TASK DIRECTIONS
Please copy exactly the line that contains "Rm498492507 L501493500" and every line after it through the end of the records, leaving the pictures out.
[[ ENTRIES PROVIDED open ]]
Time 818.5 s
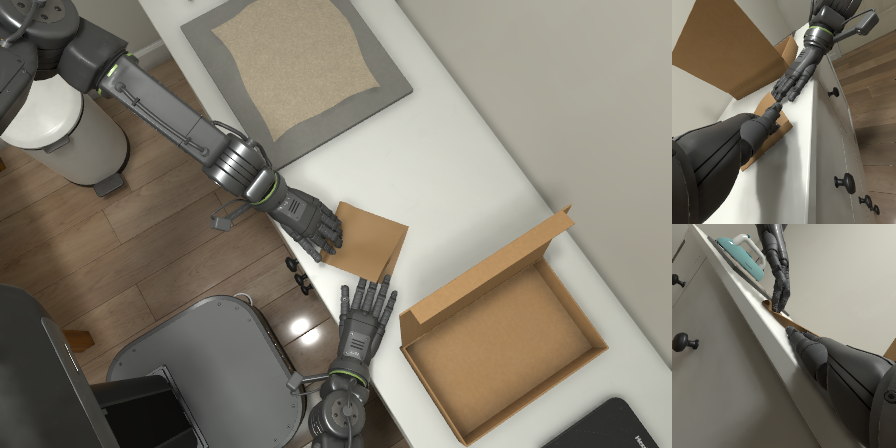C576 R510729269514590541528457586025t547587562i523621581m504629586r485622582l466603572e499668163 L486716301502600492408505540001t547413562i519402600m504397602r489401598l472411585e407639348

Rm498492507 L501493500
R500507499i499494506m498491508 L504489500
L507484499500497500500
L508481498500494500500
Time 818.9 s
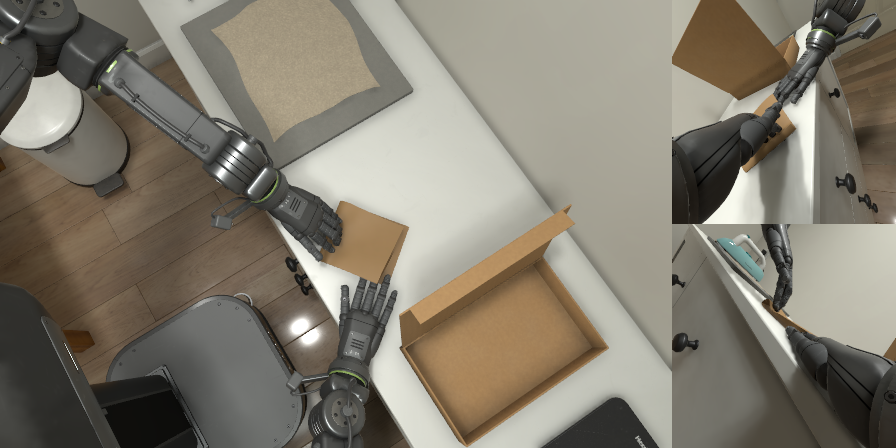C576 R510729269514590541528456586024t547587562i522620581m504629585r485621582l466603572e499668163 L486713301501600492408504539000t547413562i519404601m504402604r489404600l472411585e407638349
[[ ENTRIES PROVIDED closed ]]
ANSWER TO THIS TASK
Rm498492507 L501493500
R500507499i499494506m498491508 L504489500
L507484499500497500500
L508481498500494500500
Time 818.9 s
C576 R510729269514590541528456586024t547587562i522620581m504629585r485621582l466603572e499668163 L486713301501600492408504539000t547413562i519404601m504402604r489404600l472411585e407638349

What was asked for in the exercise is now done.